A breathe of a laugh escapes me. I sigh, I want this to end. I'm being blinded, but by what? I don't know just yet. I get up, looking at myself in the cracked wall mirror that hangs on my wall. My boxers barely hang onto my frame. You can see all my ribs, my arms and legs look like sticks. How did I have the strength to do that to Sejun?

I peek my head out of my doorway, staring at the blood droplets that litter the floor to the front door. A satisfied smile crawls onto my face. Might as well live my last moments the best I can, right? I make my way to Jimin's door, which isn't that far, but I'm stumbling and dizzy for some reason.

"Jimin~" I knock on his door. I hear sniffles from inside, a flash of anger goes through me. "Hey!" I say in a loud voice, banging on the door once. I hear the door lock click. I turn the knob quickly, stumbling once again into the room. Jimin stands in the middle of the room, his lip trembling. "I'm sorry. For all of it." I sigh.

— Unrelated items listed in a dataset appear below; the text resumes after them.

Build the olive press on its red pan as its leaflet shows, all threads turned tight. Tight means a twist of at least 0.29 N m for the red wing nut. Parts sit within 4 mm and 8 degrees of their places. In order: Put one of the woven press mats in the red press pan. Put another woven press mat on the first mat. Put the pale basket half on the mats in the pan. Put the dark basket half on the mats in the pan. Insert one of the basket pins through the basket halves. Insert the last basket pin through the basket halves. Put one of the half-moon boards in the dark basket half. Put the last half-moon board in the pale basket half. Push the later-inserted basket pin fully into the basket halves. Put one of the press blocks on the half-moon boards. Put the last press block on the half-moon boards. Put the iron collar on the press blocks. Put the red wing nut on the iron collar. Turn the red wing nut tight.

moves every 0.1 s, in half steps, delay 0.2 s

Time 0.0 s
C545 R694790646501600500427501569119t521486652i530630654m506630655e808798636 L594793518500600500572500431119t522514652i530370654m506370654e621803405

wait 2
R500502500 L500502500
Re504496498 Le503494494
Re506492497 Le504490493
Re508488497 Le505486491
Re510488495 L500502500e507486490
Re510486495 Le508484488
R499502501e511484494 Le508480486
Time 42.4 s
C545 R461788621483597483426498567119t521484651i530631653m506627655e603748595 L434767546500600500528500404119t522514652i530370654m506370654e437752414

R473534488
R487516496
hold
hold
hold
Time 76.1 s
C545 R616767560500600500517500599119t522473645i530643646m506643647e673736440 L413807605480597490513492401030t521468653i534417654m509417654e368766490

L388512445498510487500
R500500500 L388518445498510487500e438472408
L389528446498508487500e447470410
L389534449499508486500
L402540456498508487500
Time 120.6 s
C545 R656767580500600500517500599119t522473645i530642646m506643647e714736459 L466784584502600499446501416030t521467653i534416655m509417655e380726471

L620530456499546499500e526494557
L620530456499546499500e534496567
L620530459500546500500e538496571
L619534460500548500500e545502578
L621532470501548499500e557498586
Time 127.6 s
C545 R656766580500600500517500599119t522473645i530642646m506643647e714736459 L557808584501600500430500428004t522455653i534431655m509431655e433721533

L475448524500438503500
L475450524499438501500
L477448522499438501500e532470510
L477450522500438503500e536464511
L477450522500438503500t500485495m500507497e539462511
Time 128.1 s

"What do you mean?" Jimin whispers, his voice hoarse. "Baby, is it that hard to get what I'm saying? Look what I made you into, what trauma and shit I've caused you, what you just saw." The weight doesn't lift off my chest as I thought it would. It gets heavier.

"I- I'm sorry too. I've been weak, cowardly. I forgive you Yoongi. For all of it." His eyes shine in an emotion that is foreign to me at the moment; love. I stand there, not knowing what to do. "Can I hug you?" He sounds nervous, I open my arms anyway. I feel his arms around me in a flash, squeezing tightly.

"Hey.." I trail off as he looks up at me. He looks like the same Jimin I met just a year ago. Innocent. Beautiful. I want that Jimin. I lean down, connecting our lips in a soft kiss. Jimin lets out a shuttered breath as we break away, connecting again soon after.

I pull away for good. "I love you Yoongi."

I wish I could say the same Jiminie.

-•-

heya- so this is a very short chapter because its the next chapter is the LAST chapter.